Making Emergency Calls

FRESNO, Calif.

That's the first piece of information emergency dispatchers need to know to get help quickly to people like Alexa, age 12. When a fire broke out in her home, Alexa grabbed her dog and her cell phone, ran outside and got through right away to 911.

Fortunately, Alexa was able to give her address quickly and accurately. But if the caller can't give the address, the dispatchers have to rely exclusively on technology to locate the phone. And which kind of phone, cell or landline, is easier to locate?

"More effective is definitely calling from a landline because we get all the information on a screen and we have an exact location," Jeanette Cepin said.

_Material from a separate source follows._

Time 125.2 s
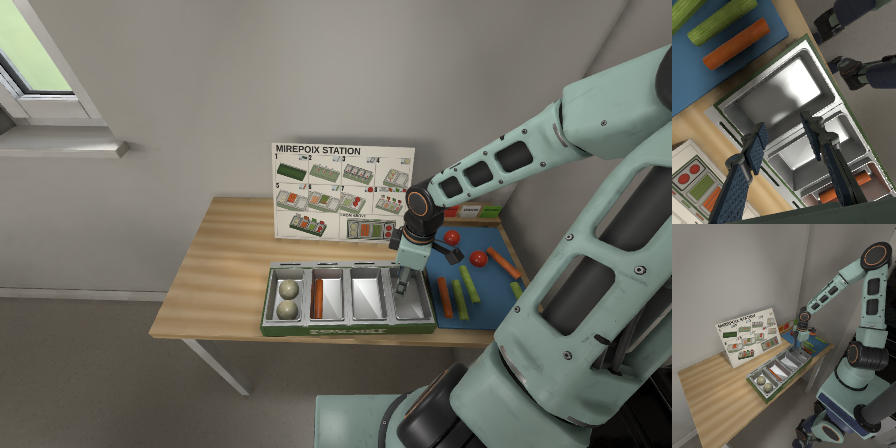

Landlines - and Internet phone services called VoIP - are almost always located right away on call center screens. But pinpointing cell phones is more difficult.

"Emergency personnel locate a cell phone through its internal GPS or through cell tower signals. That's less precise than with a landline and could cost precious time."

Another issue when using a cell phone in an emergency - a weak signal can also cost you time.

"Our survey found a slightly higher percentage of cell-phone users had trouble getting through to 911 on the first try. But nearly all were able to get through with a little more effort," Paul Reynolds said.

So consumer reports' survey shows cell phones are pretty reliable. Nevertheless, consider keeping your landline if you don't get good cell-phone reception at home or you live in a remote or rural area where service can be spotty.

Also, a landline is better if you're concerned the caller may not be able to give an exact address in an emergency.

It's interesting to note, 60 percent of the 240 million calls made to 911 in the US comes from cell phones.

And consumer reports' survey shows, not surprisingly, that a big reason is people are calling from a car to report a road emergency.